Не только Бородино есть генеральное сражение — таковым на самом деле является вся наша жизнь! И на этом сражении время от времени среди гор трупов победителем остаётся какой-нибудь Пьер. (Пьер — это Пьеро! Иванушка-дурачок русских сказок, которого все обманывают, но который в конце получает от жизни всё самое лучшее. Ни одно из имён героев Толстого не случайно.)
Из практики психокатарсиса очевидно, что построенные человеком образы обладают свойством со временем исполняться. Пьер — это мечта Толстого о самом себе. Да, Пьер оказался в плену из-за того, что вздумал идти по пути насилия и купил для покушения на Наполеона пистолет. Можно было обойтись и без плена. Тем более что покидавшая оставляемую французам Москву Наташа подзывала его к себе, и в карете место нашлось бы и для него. В крайнем случае Наташа, только что пожертвовавшая своим приданым ради раненых, пошла бы рядом, пешком — если нужно. Но Пьер в последний раз позволил, чтобы в нём победило влечение к удовольствию восторга, он решил отдаться умопомрачению страха при покушении на убийство, страсти уподобления императору Наполеону и толпе прочих императоров. И из этой вакханалии смерти, из этого её торжества, из горы трупов — уже реализовавшихся и только ещё будущих, — почувствовав наконец истинный смысл смерти, явившей свой злобный оскал на этот раз уже без маски обычного для неё обмана, — он вышел победителем с «обновлённой нравственной физиономией», выбрав раз и навсегда не смерть в её множестве разнообразно-однообразных анальных форм, а победу над смертью — жизнь вечную, мир, покой и радость.
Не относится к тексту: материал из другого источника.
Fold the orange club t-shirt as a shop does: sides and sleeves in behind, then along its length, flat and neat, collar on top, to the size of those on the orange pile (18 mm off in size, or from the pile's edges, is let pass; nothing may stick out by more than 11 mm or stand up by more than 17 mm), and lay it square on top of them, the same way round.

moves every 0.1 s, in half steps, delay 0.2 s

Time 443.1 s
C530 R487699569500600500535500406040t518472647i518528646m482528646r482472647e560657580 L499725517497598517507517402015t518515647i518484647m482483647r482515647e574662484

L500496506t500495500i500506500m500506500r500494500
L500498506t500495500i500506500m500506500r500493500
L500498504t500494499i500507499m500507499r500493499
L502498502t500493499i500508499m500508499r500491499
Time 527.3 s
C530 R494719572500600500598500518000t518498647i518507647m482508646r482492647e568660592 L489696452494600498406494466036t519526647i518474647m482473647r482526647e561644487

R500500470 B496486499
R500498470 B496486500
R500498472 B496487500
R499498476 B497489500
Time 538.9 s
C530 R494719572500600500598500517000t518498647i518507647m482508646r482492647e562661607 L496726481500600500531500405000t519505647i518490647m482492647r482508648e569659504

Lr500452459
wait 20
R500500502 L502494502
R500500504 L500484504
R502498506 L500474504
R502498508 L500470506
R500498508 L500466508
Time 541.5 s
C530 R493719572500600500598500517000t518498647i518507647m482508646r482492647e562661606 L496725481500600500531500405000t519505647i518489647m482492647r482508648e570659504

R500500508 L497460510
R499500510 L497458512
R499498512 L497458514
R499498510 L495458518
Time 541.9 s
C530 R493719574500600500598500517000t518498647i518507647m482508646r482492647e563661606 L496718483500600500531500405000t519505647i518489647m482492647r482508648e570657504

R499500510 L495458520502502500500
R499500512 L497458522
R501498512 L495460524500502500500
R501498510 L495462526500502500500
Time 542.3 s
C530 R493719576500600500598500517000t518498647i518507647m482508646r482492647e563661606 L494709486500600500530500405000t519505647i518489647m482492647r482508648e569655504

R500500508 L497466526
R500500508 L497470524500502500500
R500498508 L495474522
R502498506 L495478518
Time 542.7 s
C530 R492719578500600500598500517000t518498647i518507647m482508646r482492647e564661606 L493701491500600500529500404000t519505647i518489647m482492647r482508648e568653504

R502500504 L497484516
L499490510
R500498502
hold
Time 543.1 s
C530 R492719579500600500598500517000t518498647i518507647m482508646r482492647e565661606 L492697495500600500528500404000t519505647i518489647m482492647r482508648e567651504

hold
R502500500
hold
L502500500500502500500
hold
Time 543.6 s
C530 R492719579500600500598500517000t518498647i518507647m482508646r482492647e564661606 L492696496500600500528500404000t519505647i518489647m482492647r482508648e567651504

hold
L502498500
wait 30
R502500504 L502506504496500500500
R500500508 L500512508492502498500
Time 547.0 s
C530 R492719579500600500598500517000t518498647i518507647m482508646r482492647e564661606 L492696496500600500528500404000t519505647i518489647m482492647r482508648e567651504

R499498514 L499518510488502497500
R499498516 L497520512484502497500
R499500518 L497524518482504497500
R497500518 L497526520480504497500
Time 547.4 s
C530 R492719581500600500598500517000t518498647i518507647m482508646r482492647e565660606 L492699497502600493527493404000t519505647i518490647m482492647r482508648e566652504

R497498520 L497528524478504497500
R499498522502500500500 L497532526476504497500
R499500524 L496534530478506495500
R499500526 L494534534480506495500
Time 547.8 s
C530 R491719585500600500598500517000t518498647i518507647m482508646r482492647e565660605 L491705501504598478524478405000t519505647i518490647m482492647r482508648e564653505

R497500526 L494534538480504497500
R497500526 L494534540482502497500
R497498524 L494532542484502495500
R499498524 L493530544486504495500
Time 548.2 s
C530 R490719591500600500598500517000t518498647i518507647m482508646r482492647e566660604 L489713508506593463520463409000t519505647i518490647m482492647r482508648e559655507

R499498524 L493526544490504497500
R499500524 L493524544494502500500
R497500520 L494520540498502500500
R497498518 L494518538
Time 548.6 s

Толстой знал, что такое страх — а кто из людей не знает, что это такое?! — и искал случаев им насладиться, зримым чему проявлением были его объяснения в любви своей партнёрше даже на 48-м году супружеской жизни (см. главу «Я — честная женщина!»). И только за несколько недель до своего побега он успокоился и, как заметили домашние, стал к Софье Андреевне относиться ровно. А потом ушёл. Пусть ночью. Пусть стараясь не шуметь. Пусть потеряв даже шапку. Но всё равно, пусть стариком, но он, как и Пьер в своём генеральном сражении, победил и телесно.